The Balogun Situation Still Stings
Let’s not pretend the red card reversal didn’t hang over this whole thing. Balogun got sent off against Bosnia and Herzegovina, and FIFA’s decision to overturn the suspension raised eyebrows across the soccer world. Pochettino started him Monday, but Balogun barely influenced the game. He looked like a player who maybe shouldn’t have been out there at all.
The team has not commented on whether the controversy affected their preparation. But fans online noted the irony — all that drama just to get steamrolled by a Belgian side that looked a class above from start to finish.
What Comes Next
This USMNT generation can absolutely hang with elite teams. We’ve seen it in friendlies and in stretches during competitive matches. But hanging with them and beating them are two different things, especially when the knockout rounds demand a level of composure this team still hasn’t fully developed.

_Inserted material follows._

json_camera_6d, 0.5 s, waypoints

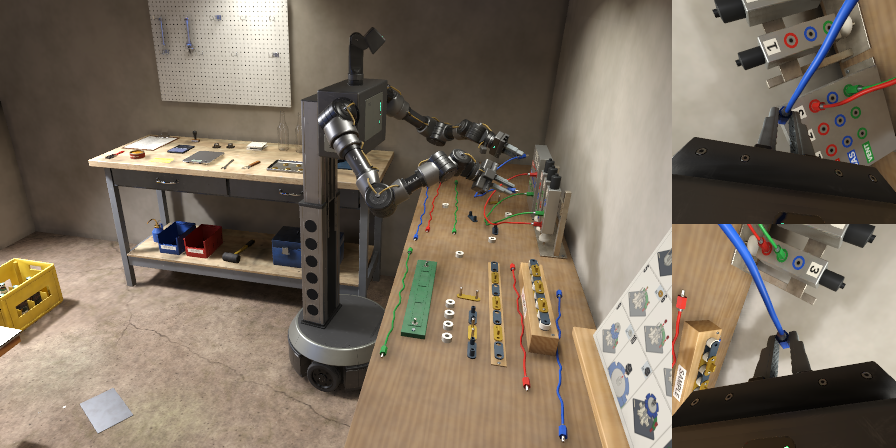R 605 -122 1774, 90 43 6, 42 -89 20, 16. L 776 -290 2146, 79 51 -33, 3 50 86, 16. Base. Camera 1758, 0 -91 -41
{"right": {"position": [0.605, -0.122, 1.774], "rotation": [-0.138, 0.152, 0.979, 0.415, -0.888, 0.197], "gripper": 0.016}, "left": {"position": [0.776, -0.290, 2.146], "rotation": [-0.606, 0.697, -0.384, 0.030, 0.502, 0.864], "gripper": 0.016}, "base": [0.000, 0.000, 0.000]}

Pochettino’s message about this being just the beginning felt genuine. He’s not wrong. The core is young. The home World Cup crowd gave them energy all tournament long. But there’s real work to do on the little things — decision-making under pressure, defensive discipline, not beating yourself before the other team does.
For now, Belgium moves on. The USMNT heads home with lessons that won’t be easy to swallow. Whether they actually learn them is the question that won’t get answered until 2030.